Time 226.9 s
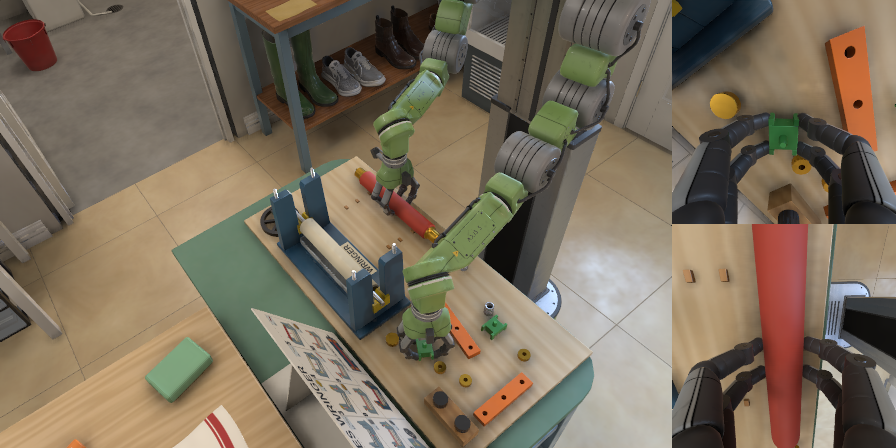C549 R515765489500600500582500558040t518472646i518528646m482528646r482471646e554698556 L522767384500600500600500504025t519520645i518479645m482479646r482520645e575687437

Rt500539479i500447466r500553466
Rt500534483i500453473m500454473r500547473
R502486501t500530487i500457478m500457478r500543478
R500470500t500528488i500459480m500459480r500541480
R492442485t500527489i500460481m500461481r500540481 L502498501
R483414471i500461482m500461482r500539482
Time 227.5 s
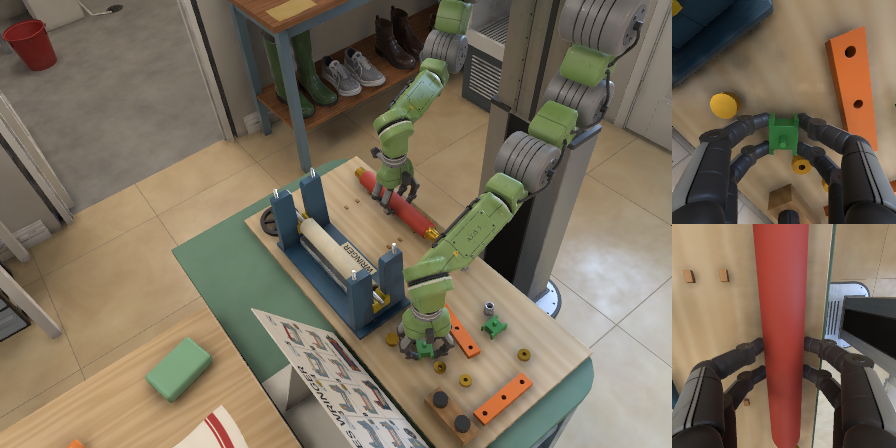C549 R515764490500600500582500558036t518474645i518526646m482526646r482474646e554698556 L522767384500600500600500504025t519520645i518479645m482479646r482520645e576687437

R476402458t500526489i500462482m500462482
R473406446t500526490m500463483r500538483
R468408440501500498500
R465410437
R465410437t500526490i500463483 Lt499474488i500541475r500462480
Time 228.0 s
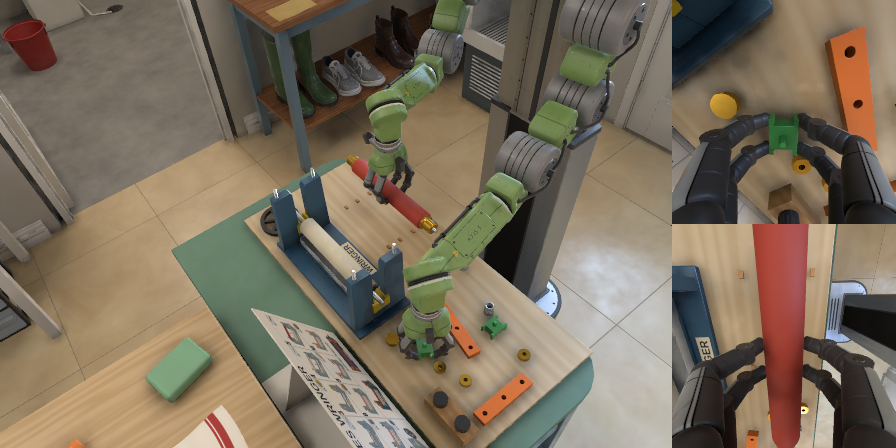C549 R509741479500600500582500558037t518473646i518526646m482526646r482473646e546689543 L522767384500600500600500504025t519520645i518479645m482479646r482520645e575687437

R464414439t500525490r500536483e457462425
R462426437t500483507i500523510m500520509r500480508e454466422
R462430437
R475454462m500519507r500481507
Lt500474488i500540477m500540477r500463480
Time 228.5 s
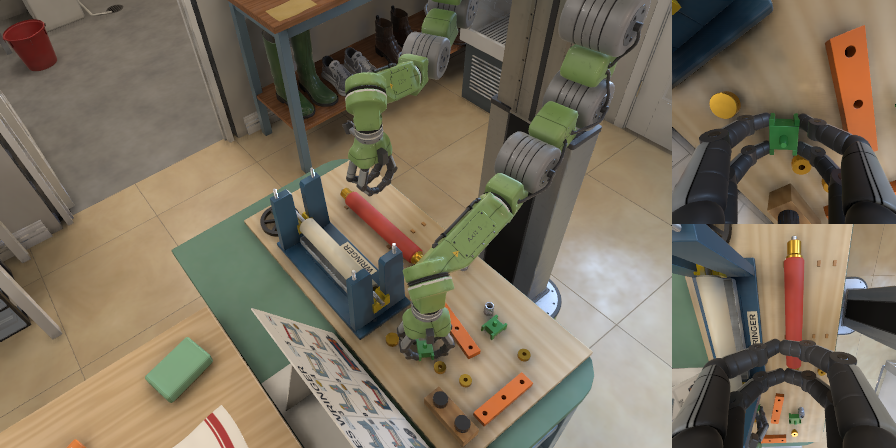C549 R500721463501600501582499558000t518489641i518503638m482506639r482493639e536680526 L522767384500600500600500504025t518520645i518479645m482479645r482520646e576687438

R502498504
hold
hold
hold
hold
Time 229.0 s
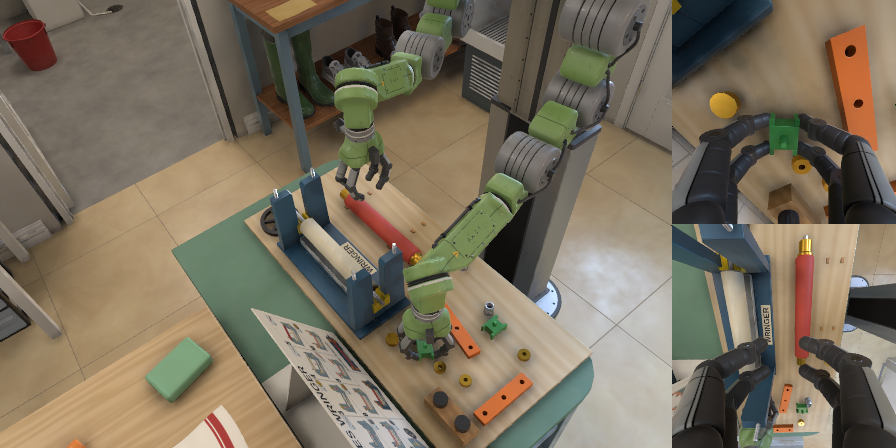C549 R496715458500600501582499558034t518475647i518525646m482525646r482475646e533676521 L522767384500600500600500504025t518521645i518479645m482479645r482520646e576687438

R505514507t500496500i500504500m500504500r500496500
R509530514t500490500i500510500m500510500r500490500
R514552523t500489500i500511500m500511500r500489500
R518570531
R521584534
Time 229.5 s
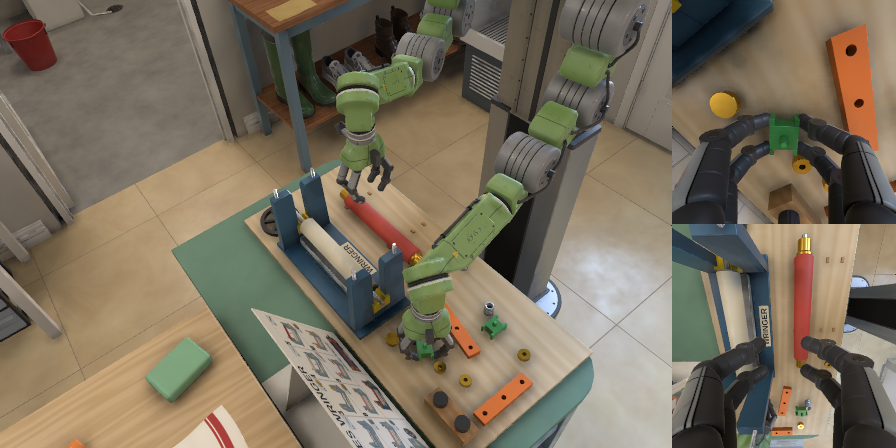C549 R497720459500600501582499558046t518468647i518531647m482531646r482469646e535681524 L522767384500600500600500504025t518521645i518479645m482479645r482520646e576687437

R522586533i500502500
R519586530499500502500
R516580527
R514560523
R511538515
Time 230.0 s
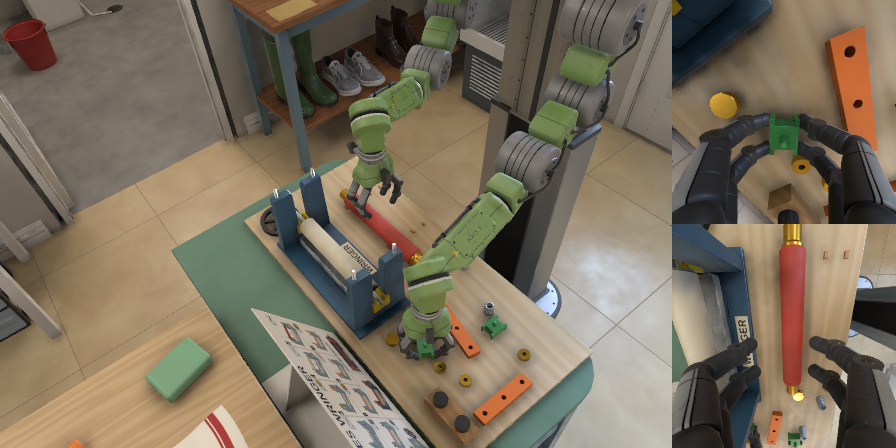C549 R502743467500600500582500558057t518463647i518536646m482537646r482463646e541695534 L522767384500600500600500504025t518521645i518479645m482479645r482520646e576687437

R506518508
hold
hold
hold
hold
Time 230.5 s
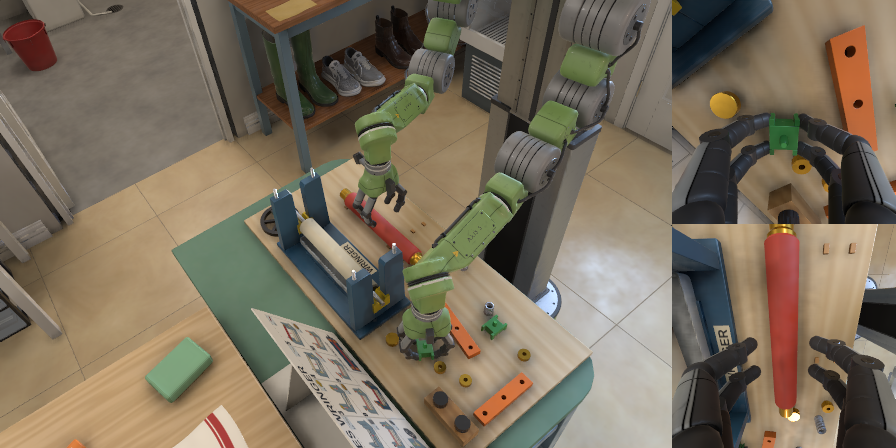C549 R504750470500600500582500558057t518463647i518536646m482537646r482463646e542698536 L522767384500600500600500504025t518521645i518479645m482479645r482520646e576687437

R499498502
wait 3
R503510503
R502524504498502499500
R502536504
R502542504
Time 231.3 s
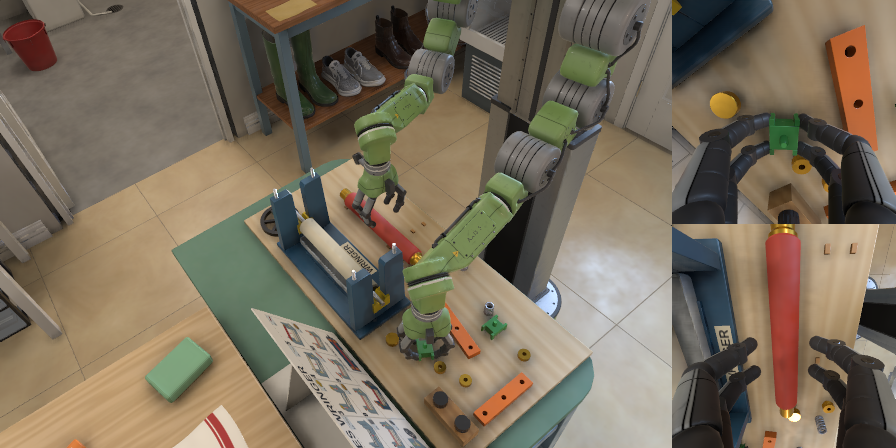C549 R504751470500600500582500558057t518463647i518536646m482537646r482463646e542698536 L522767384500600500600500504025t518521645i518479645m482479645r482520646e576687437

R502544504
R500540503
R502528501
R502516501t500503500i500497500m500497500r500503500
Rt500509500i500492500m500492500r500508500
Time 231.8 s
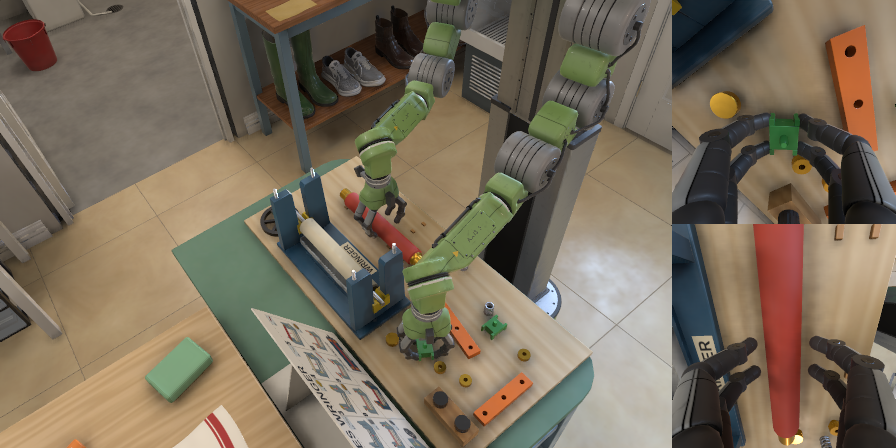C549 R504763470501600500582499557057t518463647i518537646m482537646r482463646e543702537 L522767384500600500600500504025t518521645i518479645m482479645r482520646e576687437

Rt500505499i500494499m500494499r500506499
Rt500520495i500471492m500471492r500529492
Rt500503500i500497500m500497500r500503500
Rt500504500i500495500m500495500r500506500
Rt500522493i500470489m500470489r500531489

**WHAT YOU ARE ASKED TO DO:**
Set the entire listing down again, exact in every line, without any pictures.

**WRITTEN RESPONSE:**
Time 226.9 s
C549 R515765489500600500582500558040t518472646i518528646m482528646r482471646e554698556 L522767384500600500600500504025t519520645i518479645m482479646r482520645e575687437

Rt500539479i500447466r500553466
Rt500534483i500453473m500454473r500547473
R502486501t500530487i500457478m500457478r500543478
R500470500t500528488i500459480m500459480r500541480
R492442485t500527489i500460481m500461481r500540481 L502498501
R483414471i500461482m500461482r500539482
Time 227.5 s
C549 R515764490500600500582500558036t518474645i518526646m482526646r482474646e554698556 L522767384500600500600500504025t519520645i518479645m482479646r482520645e576687437

R476402458t500526489i500462482m500462482
R473406446t500526490m500463483r500538483
R468408440501500498500
R465410437
R465410437t500526490i500463483 Lt499474488i500541475r500462480
Time 228.0 s
C549 R509741479500600500582500558037t518473646i518526646m482526646r482473646e546689543 L522767384500600500600500504025t519520645i518479645m482479646r482520645e575687437

R464414439t500525490r500536483e457462425
R462426437t500483507i500523510m500520509r500480508e454466422
R462430437
R475454462m500519507r500481507
Lt500474488i500540477m500540477r500463480
Time 228.5 s
C549 R500721463501600501582499558000t518489641i518503638m482506639r482493639e536680526 L522767384500600500600500504025t518520645i518479645m482479645r482520646e576687438

R502498504
hold
hold
hold
hold
Time 229.0 s
C549 R496715458500600501582499558034t518475647i518525646m482525646r482475646e533676521 L522767384500600500600500504025t518521645i518479645m482479645r482520646e576687438

R505514507t500496500i500504500m500504500r500496500
R509530514t500490500i500510500m500510500r500490500
R514552523t500489500i500511500m500511500r500489500
R518570531
R521584534
Time 229.5 s
C549 R497720459500600501582499558046t518468647i518531647m482531646r482469646e535681524 L522767384500600500600500504025t518521645i518479645m482479645r482520646e576687437

R522586533i500502500
R519586530499500502500
R516580527
R514560523
R511538515
Time 230.0 s
C549 R502743467500600500582500558057t518463647i518536646m482537646r482463646e541695534 L522767384500600500600500504025t518521645i518479645m482479645r482520646e576687437

R506518508
hold
hold
hold
hold
Time 230.5 s
C549 R504750470500600500582500558057t518463647i518536646m482537646r482463646e542698536 L522767384500600500600500504025t518521645i518479645m482479645r482520646e576687437

R499498502
wait 3
R503510503
R502524504498502499500
R502536504
R502542504
Time 231.3 s
C549 R504751470500600500582500558057t518463647i518536646m482537646r482463646e542698536 L522767384500600500600500504025t518521645i518479645m482479645r482520646e576687437

R502544504
R500540503
R502528501
R502516501t500503500i500497500m500497500r500503500
Rt500509500i500492500m500492500r500508500
Time 231.8 s
C549 R504763470501600500582499557057t518463647i518537646m482537646r482463646e543702537 L522767384500600500600500504025t518521645i518479645m482479645r482520646e576687437

Rt500505499i500494499m500494499r500506499
Rt500520495i500471492m500471492r500529492
Rt500503500i500497500m500497500r500503500
Rt500504500i500495500m500495500r500506500
Rt500522493i500470489m500470489r500531489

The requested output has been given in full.